Louisiana Creoles share cultural ties in the use of traditional French, Spanish, and Louisiana Creole languages, and the predominant practice of Catholicism.
Shortly after their move to Houston, Creoles broke ground on their own church in April of 1928, called Little Mission Church, now known as, Our Mother of Mercy Catholic Church. Educational classes began there in 1931 with 166 children, according to Denise LaBrie, a Grammy nominated songwriter, author, and poet. LaBrie’s family was among the early migrants to Frenchtown. Among her works are, The Creole Chronicles, and Parle Creole: Southern Louisiana Dialect. “By 1942, the church had a congregation of 2,000 and 434 students attended the school.”
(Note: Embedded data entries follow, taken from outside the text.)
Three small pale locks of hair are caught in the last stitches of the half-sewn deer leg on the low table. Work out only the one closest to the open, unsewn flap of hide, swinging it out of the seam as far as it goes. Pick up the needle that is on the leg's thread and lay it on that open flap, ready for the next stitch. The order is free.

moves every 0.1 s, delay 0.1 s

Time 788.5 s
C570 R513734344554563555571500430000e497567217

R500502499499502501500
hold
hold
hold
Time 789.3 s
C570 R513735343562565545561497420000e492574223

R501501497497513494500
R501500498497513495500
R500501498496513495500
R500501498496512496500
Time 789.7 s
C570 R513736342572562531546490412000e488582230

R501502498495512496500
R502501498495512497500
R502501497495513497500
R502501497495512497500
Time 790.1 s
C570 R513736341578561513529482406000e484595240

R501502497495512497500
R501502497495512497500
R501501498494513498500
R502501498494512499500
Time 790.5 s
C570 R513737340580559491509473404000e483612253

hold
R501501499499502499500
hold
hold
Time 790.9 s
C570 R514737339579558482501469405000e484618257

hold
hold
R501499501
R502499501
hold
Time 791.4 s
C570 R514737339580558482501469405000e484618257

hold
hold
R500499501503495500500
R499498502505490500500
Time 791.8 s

Before Our Mother of Mercy was built, Frenchtown residents had to walk three miles or take a streetcar to St. Nicholas Catholic Church at Clay and Live Oak. It was the only Catholic Church in Houston for people of color. They held dances and sold unique Creole cuisine of gumbo, boudin, and pralines to raise money to build the neighborhood church.
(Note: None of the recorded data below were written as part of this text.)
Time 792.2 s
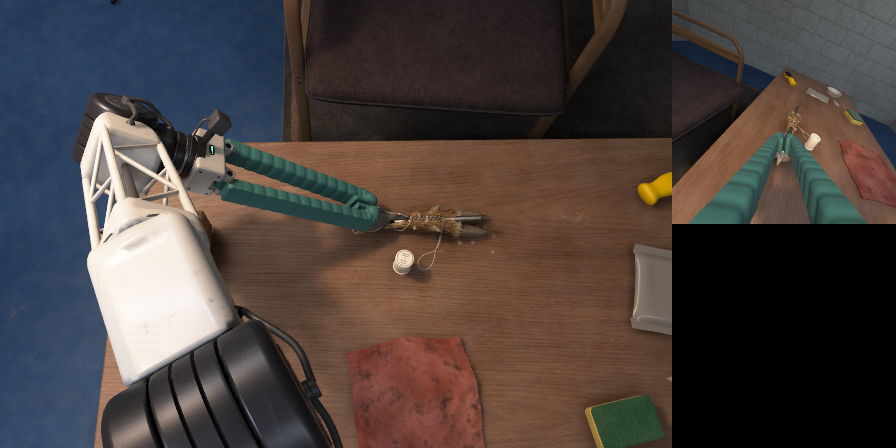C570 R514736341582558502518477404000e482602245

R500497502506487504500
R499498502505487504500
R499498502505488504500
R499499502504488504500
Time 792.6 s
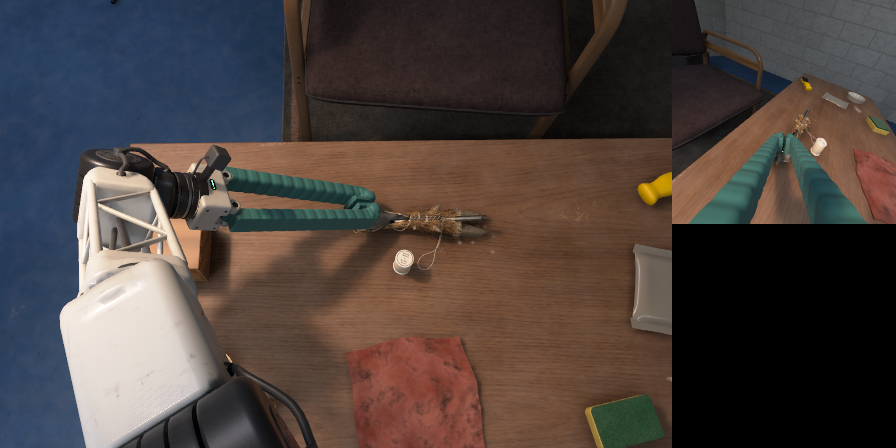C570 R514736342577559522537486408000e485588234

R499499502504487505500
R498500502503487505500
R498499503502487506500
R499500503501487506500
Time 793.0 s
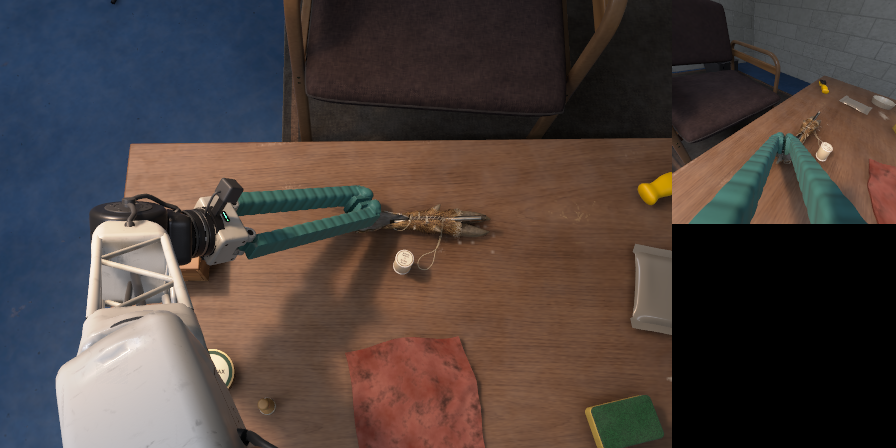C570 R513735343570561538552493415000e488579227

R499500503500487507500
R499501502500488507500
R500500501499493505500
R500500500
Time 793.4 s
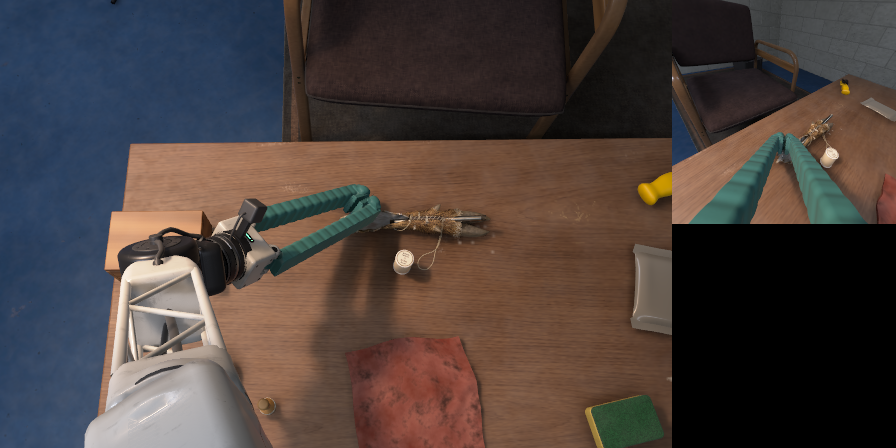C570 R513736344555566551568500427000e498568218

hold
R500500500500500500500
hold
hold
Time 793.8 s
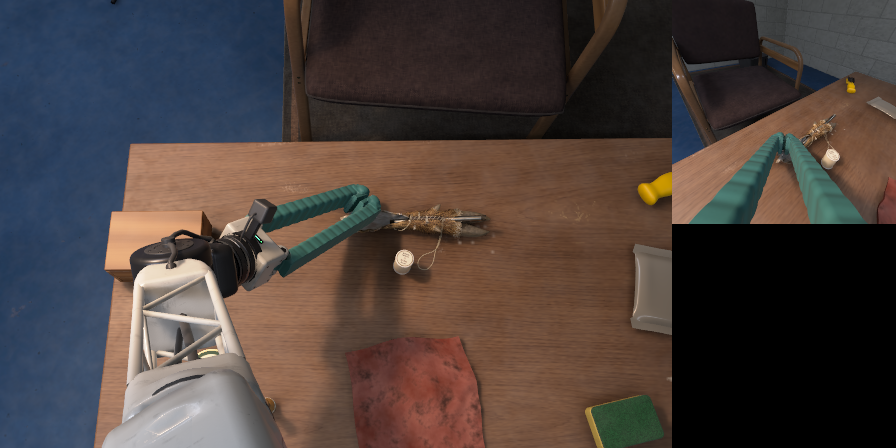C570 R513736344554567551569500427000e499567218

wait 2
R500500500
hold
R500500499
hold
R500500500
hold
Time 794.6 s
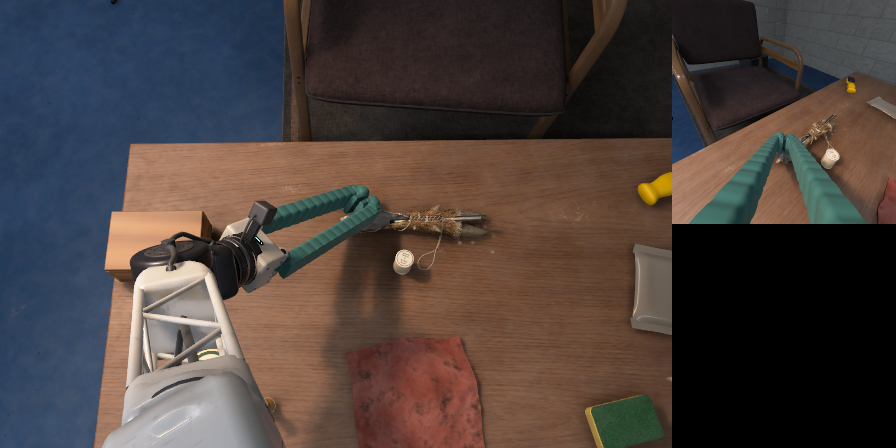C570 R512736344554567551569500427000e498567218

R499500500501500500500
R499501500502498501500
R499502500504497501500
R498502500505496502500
The Texas State Historical Association gives this account of Frenchtown: Their community of largely French-speaking Catholics was centered around Our Mother of Mercy Roman Catholic Church and had a rich Creole culture distinguished by its colorful patios, unique cuisine, and characteristic zydeco music. Historical markers at Collingsworth and U.S. Highway 59 and at Liberty and U.S. Highway 59 commemorate Frenchtown and its role in developing zydeco, a blend of traditional Creole music with Houston’s blues and R&B.
The tight-knit group married within the community and maintained their cultural identity. Many residents built their homes with lumber from boxcars. Neighborhood streets were dirt roads; residents used streetcars for transportation and walked to Jensen Drive and Liberty Road to ride them. The women of the community refused to take employment as cooks, despite the appeal of their cooking.
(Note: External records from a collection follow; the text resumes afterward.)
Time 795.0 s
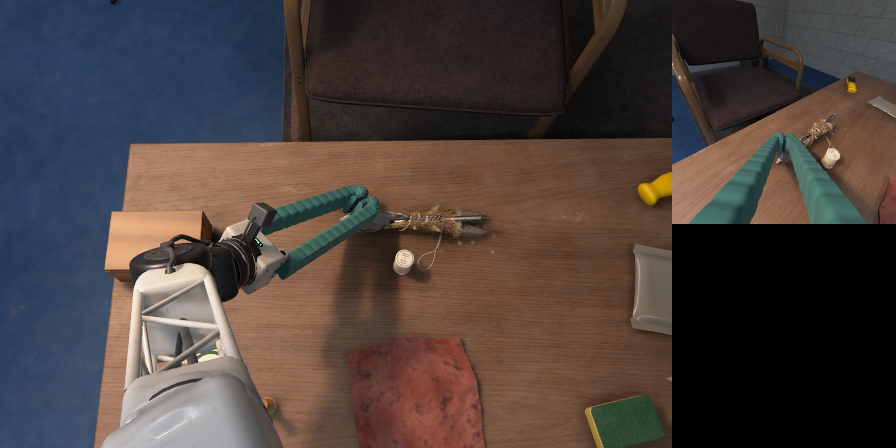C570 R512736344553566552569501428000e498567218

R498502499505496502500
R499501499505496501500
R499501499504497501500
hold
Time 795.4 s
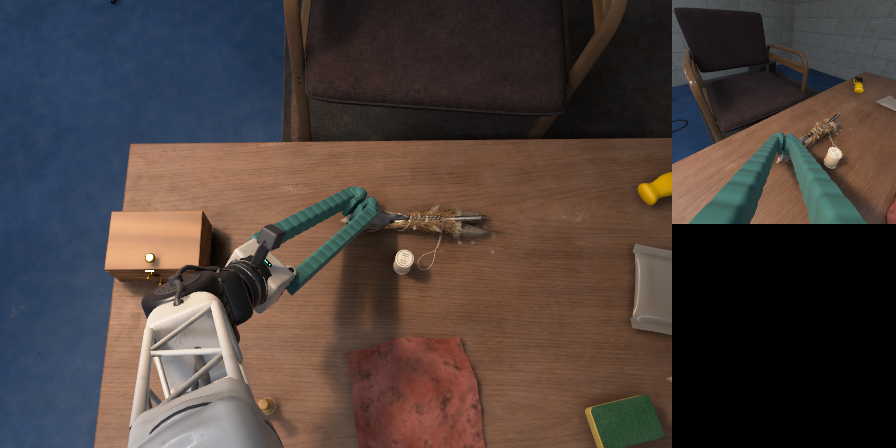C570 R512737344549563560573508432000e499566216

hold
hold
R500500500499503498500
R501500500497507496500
Residents of Frenchtown had a distinct language, religion, cuisine, music, and in some instances light skin color that separated them from the larger Black community in the Fifth Ward. These differences caused some resentment in the Black community. Some Frenchtown children were ridiculed in school due to their language, and for some adults, language made assimilation difficult, so parents eventually discouraged the use of French by the children. Some changed their names on arrival in Houston.
A Good Fais-dodo (Sunday Zydeco dance parties where babies slept while their parents danced)
Zydeco is a style of music from southwest Louisiana that draws from Black American blues, Louisiana French Creole, and Native American musical cultures. It evolved into its present form in the 1950s under the influence of Clifton Chenier, who is called the king of zydeco. Frenchtown venues like the Continental Ballroom and Alfred’s Place were central to the dissemination of zydeco music. And the Creole Knights was an established social club that included 12 members of the first families to move to Frenchtown.
The Signs of Time
Frenchtown, like many communities, has changed. As the older generations passed on, Creoles married outside of the culture, and younger Creoles moved out of the neighborhood. The community largely merged into Fifth Ward. There are also the common challenges all urban centers struggle with, such as gentrification, urban blight, and the intrusive development of freeways and other non-residential structures.
While it seems the Frenchtown Association still exists and a Facebook group is named for Houston’s Frenchtown, I couldn’t tell how much of the community is intact or acknowledged today.
Unfortunately, the blurred lines of race and culture are saddled with a heavier lift in receiving recognition and respect. In a world that prefers to swipe a broad brush over Brown and Black people to conveniently make them all the same, how do enclaves such as Frenchtown take and hold a place as culturally significant, unique, and worthy of remembrance in our communities?